The current business model of “profits above all else” is no longer sustainable. World Economic Forum Founder Klaus Schwap describes corporations as social organisms that can bring the world closer to achieving shared goals. By investing in solutions to today’s problems, corporations can lead the creation of a new model where positive social impact and prosperity aren’t mutually exclusive.

The rise of impact investing

Impact investing—investing in companies or funds with a strong social mission—is starting to gain traction among global corporations in recent years.

“There is far greater demand today from investors to find products that are aligned with their social values,” says Leah Nguyen, investment director of the TELUS Pollinator Fund for Good, a $100-million fund investing in companies focused on driving a positive social impact. Impact investing, guided by positive social principles, can directly fund the potential solutions to ongoing social issues.

“Solving for the root cause of these critical societal issues requires innovation and disruption, and impact investing is the fuel that drives it,” adds Nguyen.

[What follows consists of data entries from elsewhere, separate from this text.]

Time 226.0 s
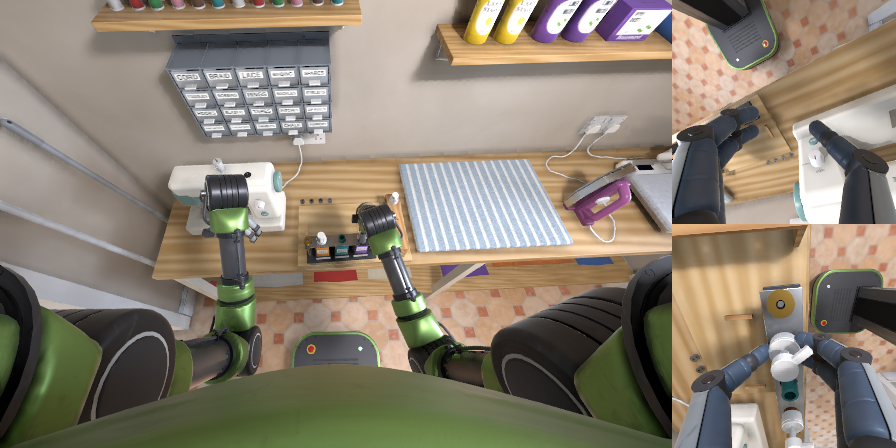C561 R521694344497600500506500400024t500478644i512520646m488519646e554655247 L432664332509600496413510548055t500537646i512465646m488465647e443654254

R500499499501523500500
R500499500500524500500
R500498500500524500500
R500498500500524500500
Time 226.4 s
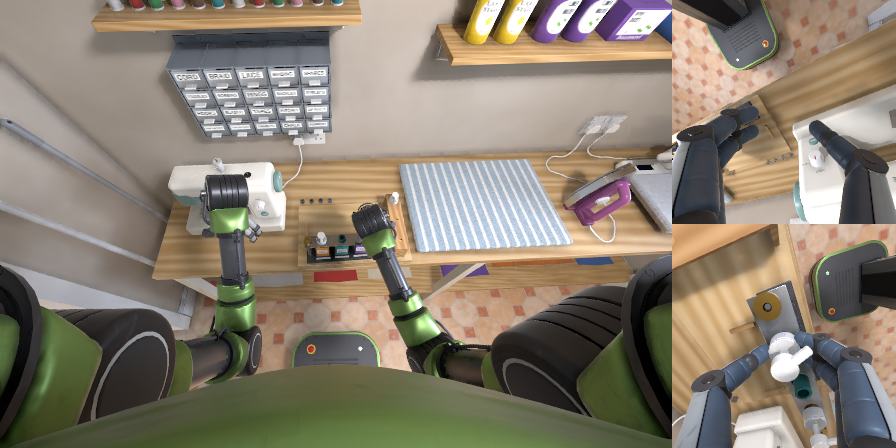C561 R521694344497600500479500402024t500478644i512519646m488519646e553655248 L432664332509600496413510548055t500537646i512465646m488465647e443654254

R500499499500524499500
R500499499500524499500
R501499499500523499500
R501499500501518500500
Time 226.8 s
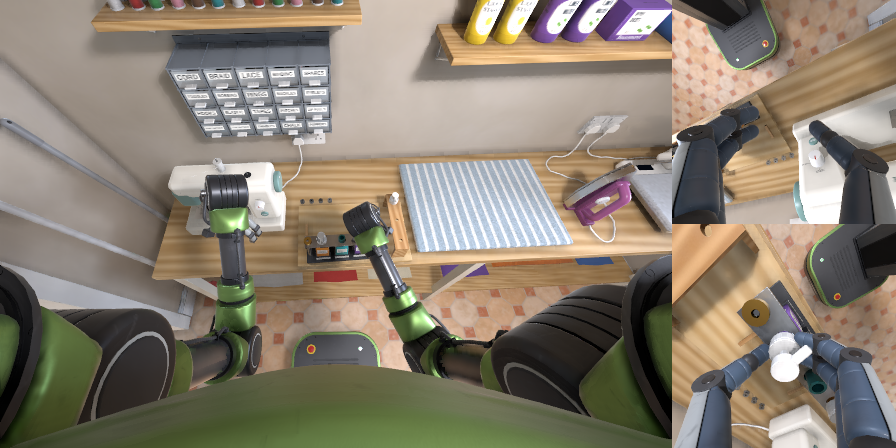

Breaking ground in a new industry

Because impact investing is nascent, corporations pursuing the model are leaders in a new way of building business.

The TELUS Pollinator Fund for Good focuses its investments in healthcare, economic inclusion, agriculture, and cleantech—core areas of the business that are deeply entrenched in the company’s social purpose values. These values are a “natural extension” of the corporation, says Managing Partner Blair Miller.

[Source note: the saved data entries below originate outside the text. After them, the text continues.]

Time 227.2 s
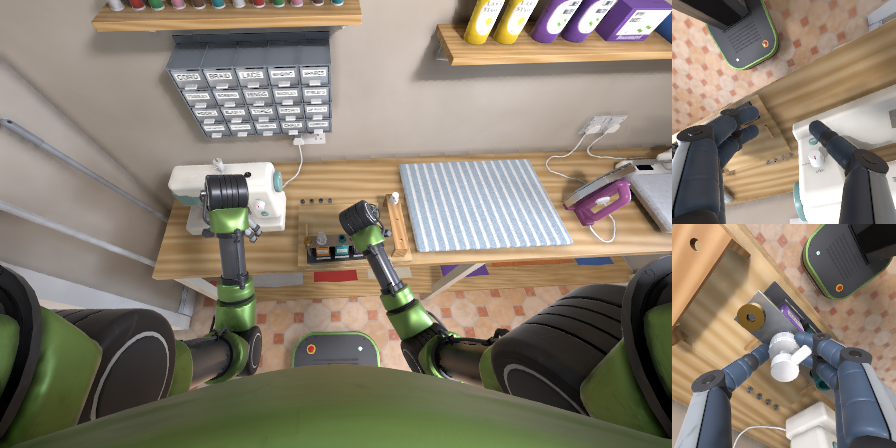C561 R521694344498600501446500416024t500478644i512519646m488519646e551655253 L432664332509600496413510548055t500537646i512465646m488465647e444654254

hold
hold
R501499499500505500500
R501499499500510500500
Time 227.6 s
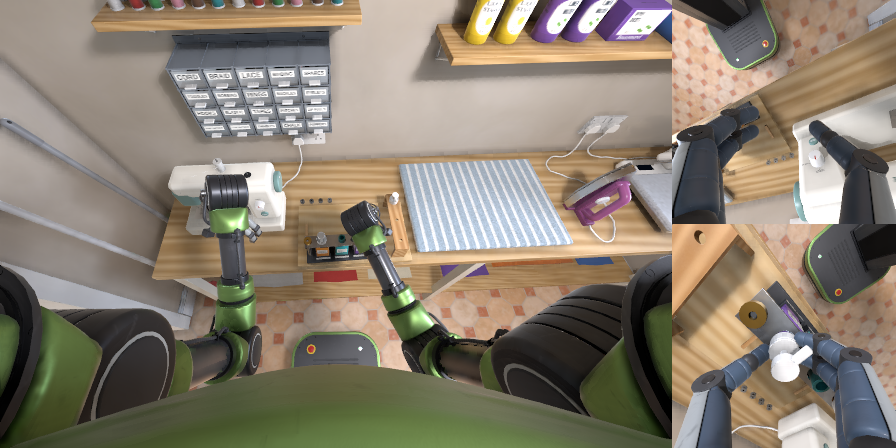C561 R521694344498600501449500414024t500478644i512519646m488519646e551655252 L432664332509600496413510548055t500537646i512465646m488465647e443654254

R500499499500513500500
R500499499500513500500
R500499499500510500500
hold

“We see a vast pool of opportunity arising from the need to drive social change and solve global problems through technology; the market is a critical mechanism to drive that change,” adds Miller.

As impact grows, so do businesses

For companies with a social mission at their core, it is possible for revenues to grow alongside the impact they create in people’s lives with the proper capital, changing how for-profit companies tackle complex issues.

Raven Capital is an Ottawa and BCbased fund that invests in Indigenous entrepreneurs. Raven was founded to remove funding barriers and support economic reconciliation.

As the first Indigenous-owned and led fund in Canada, they can start from a place of trust with entrepreneurs in a way that others can’t.

“We are experiencing a pivot towards Indigenous ways of knowing and being in the investment world,” says Paul Lacerte, managing partner of Raven.

“We’ve clearly seen that business can be a force for good, and we think it’s an imperative and an obligation now,” says Miller.